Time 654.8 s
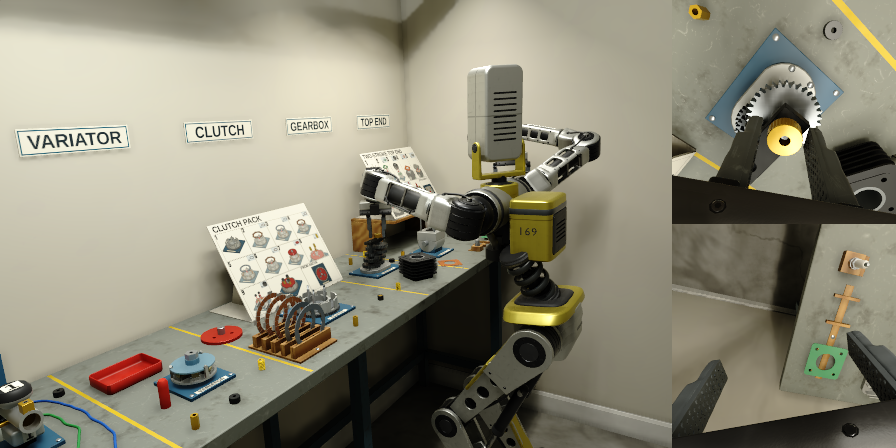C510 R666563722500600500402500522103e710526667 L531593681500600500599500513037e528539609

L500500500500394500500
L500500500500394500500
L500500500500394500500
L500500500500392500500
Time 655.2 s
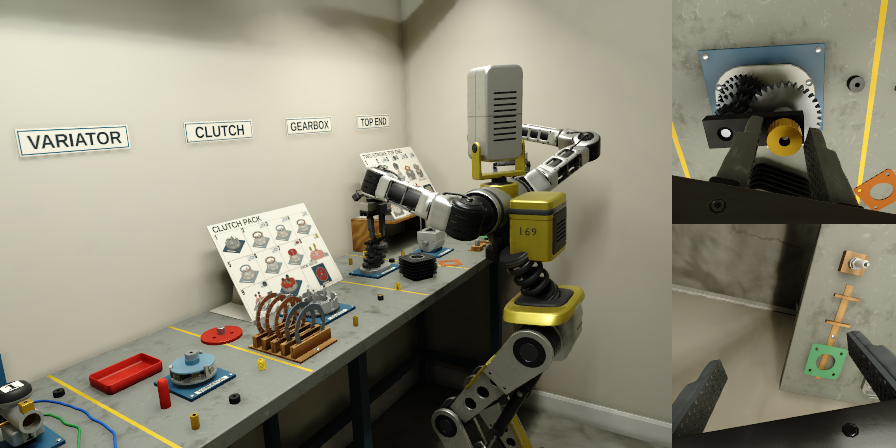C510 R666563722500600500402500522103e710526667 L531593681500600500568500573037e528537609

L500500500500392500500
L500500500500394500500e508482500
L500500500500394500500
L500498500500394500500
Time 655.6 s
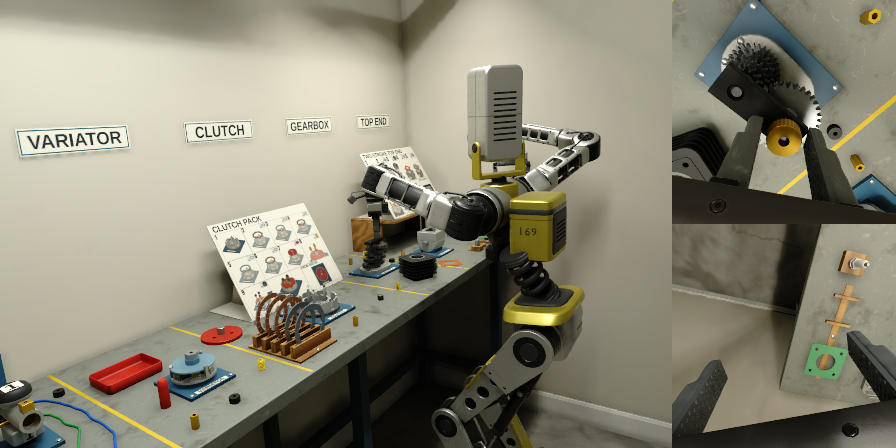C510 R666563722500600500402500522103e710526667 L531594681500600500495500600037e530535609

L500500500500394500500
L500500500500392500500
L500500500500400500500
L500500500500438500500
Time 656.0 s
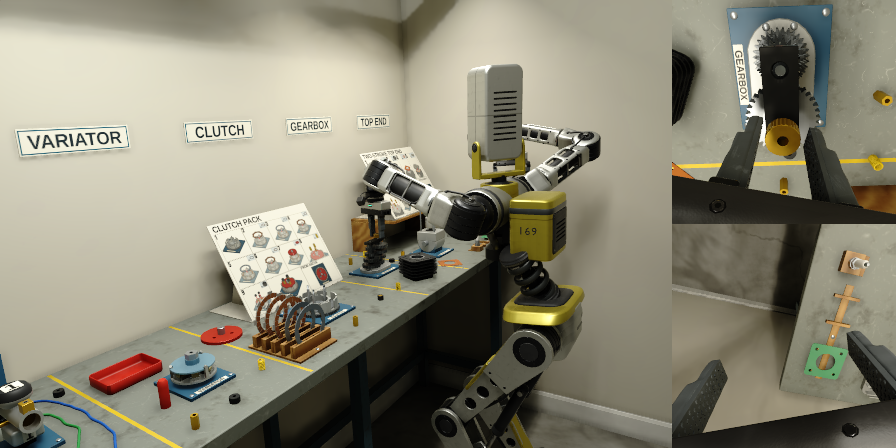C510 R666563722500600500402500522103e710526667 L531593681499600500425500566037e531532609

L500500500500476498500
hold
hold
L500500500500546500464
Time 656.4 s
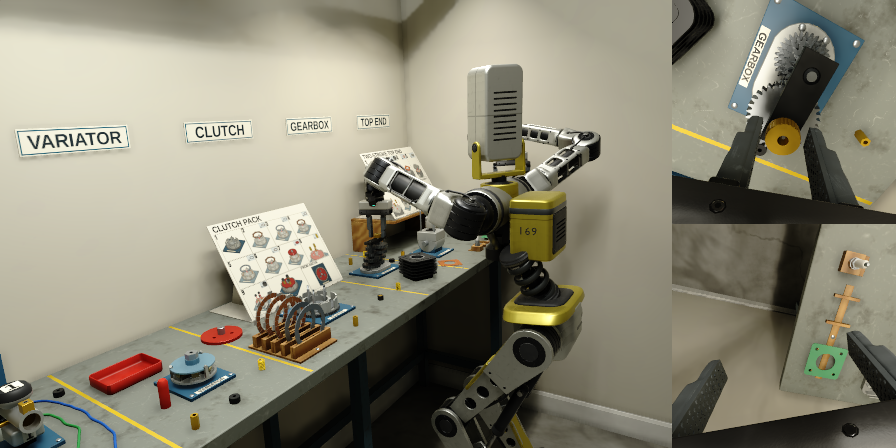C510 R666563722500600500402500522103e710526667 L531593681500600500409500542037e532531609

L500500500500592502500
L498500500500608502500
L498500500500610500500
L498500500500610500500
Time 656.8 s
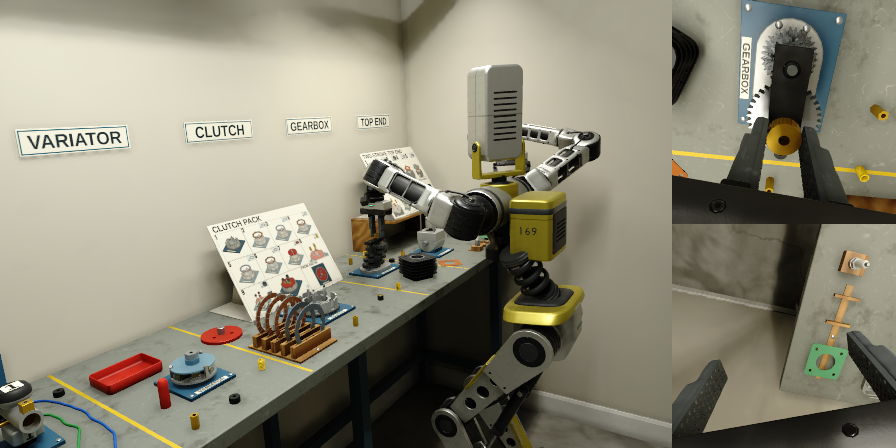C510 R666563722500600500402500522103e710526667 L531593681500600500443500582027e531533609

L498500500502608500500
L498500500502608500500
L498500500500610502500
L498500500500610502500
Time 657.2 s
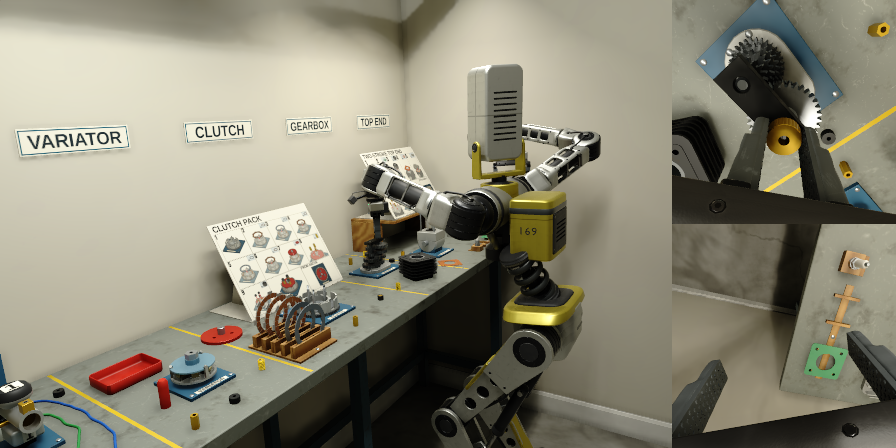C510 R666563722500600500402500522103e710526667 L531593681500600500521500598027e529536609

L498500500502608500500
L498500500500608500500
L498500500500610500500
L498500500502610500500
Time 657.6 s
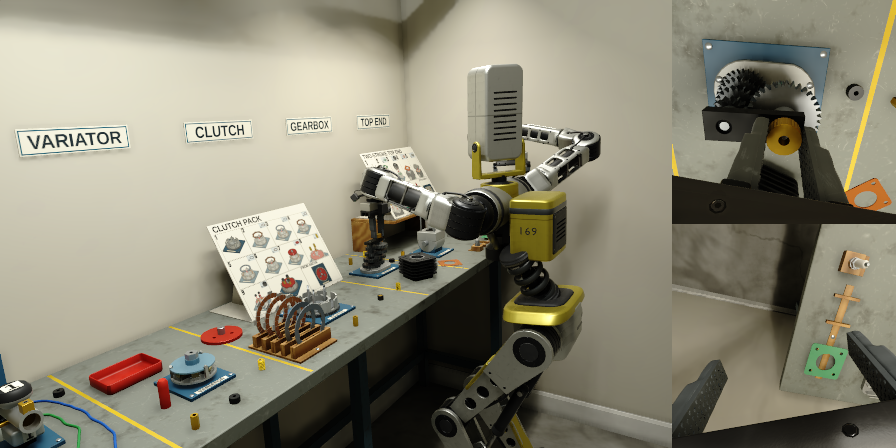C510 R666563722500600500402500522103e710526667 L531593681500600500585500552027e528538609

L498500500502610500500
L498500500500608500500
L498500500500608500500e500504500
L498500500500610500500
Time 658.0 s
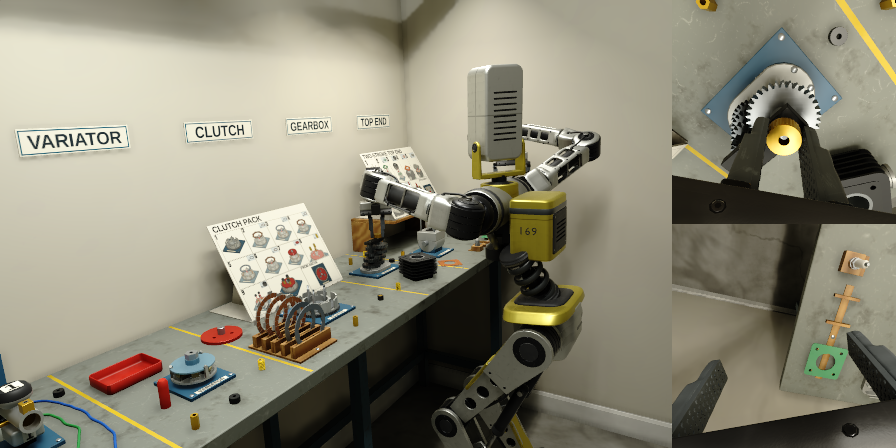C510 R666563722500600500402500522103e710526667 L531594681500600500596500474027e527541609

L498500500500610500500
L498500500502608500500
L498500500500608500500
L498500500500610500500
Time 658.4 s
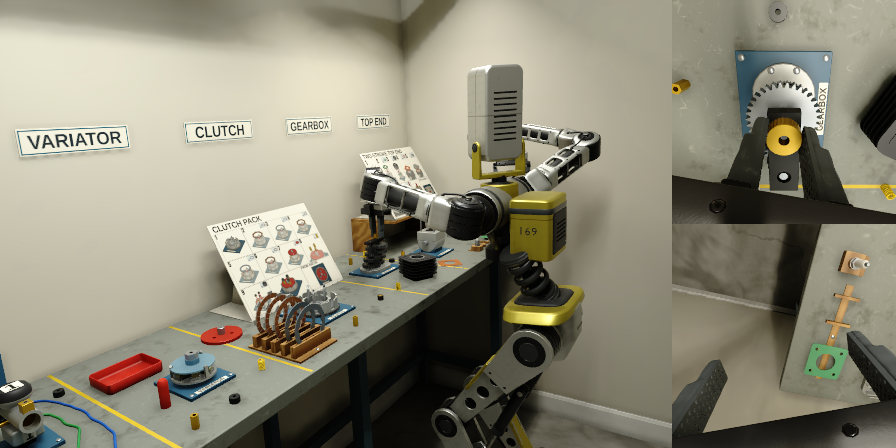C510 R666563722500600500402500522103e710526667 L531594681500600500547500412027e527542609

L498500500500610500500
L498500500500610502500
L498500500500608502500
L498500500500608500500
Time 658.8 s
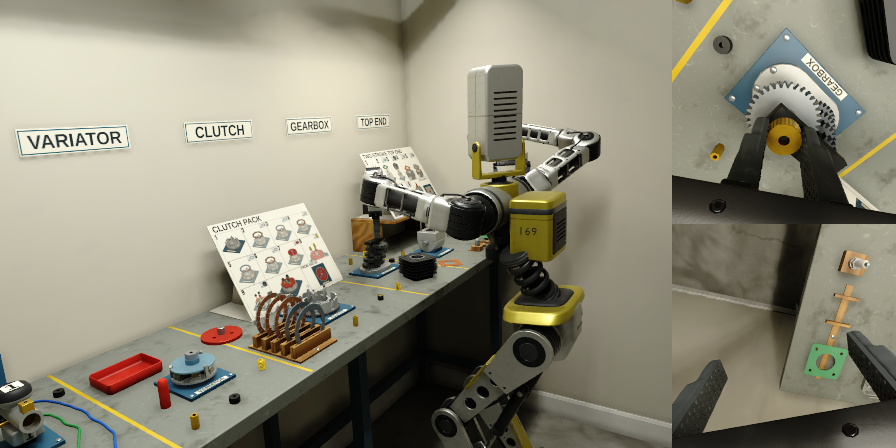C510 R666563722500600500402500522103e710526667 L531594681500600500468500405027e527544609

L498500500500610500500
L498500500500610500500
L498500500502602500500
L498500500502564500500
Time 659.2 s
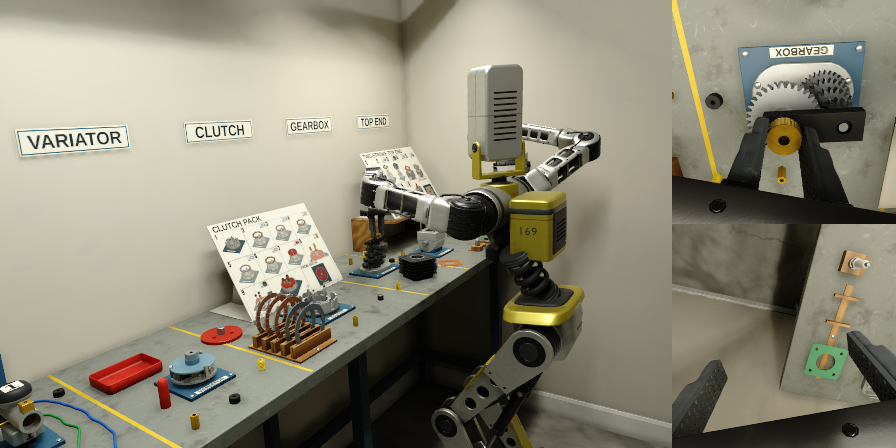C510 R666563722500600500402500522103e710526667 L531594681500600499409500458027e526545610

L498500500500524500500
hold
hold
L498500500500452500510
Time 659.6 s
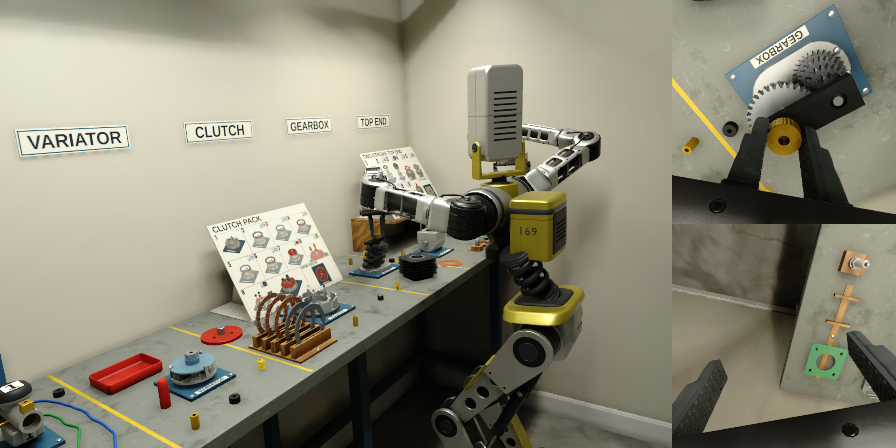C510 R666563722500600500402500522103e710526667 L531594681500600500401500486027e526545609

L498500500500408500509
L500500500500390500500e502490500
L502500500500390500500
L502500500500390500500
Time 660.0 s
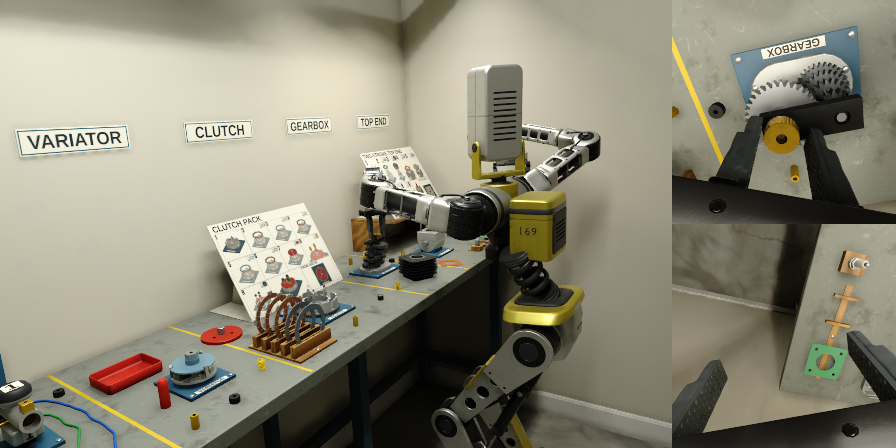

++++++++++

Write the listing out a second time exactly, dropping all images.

Time 654.8 s
C510 R666563722500600500402500522103e710526667 L531593681500600500599500513037e528539609

L500500500500394500500
L500500500500394500500
L500500500500394500500
L500500500500392500500
Time 655.2 s
C510 R666563722500600500402500522103e710526667 L531593681500600500568500573037e528537609

L500500500500392500500
L500500500500394500500e508482500
L500500500500394500500
L500498500500394500500
Time 655.6 s
C510 R666563722500600500402500522103e710526667 L531594681500600500495500600037e530535609

L500500500500394500500
L500500500500392500500
L500500500500400500500
L500500500500438500500
Time 656.0 s
C510 R666563722500600500402500522103e710526667 L531593681499600500425500566037e531532609

L500500500500476498500
hold
hold
L500500500500546500464
Time 656.4 s
C510 R666563722500600500402500522103e710526667 L531593681500600500409500542037e532531609

L500500500500592502500
L498500500500608502500
L498500500500610500500
L498500500500610500500
Time 656.8 s
C510 R666563722500600500402500522103e710526667 L531593681500600500443500582027e531533609

L498500500502608500500
L498500500502608500500
L498500500500610502500
L498500500500610502500
Time 657.2 s
C510 R666563722500600500402500522103e710526667 L531593681500600500521500598027e529536609

L498500500502608500500
L498500500500608500500
L498500500500610500500
L498500500502610500500
Time 657.6 s
C510 R666563722500600500402500522103e710526667 L531593681500600500585500552027e528538609

L498500500502610500500
L498500500500608500500
L498500500500608500500e500504500
L498500500500610500500
Time 658.0 s
C510 R666563722500600500402500522103e710526667 L531594681500600500596500474027e527541609

L498500500500610500500
L498500500502608500500
L498500500500608500500
L498500500500610500500
Time 658.4 s
C510 R666563722500600500402500522103e710526667 L531594681500600500547500412027e527542609

L498500500500610500500
L498500500500610502500
L498500500500608502500
L498500500500608500500
Time 658.8 s
C510 R666563722500600500402500522103e710526667 L531594681500600500468500405027e527544609

L498500500500610500500
L498500500500610500500
L498500500502602500500
L498500500502564500500
Time 659.2 s
C510 R666563722500600500402500522103e710526667 L531594681500600499409500458027e526545610

L498500500500524500500
hold
hold
L498500500500452500510
Time 659.6 s
C510 R666563722500600500402500522103e710526667 L531594681500600500401500486027e526545609

L498500500500408500509
L500500500500390500500e502490500
L502500500500390500500
L502500500500390500500
Time 660.0 s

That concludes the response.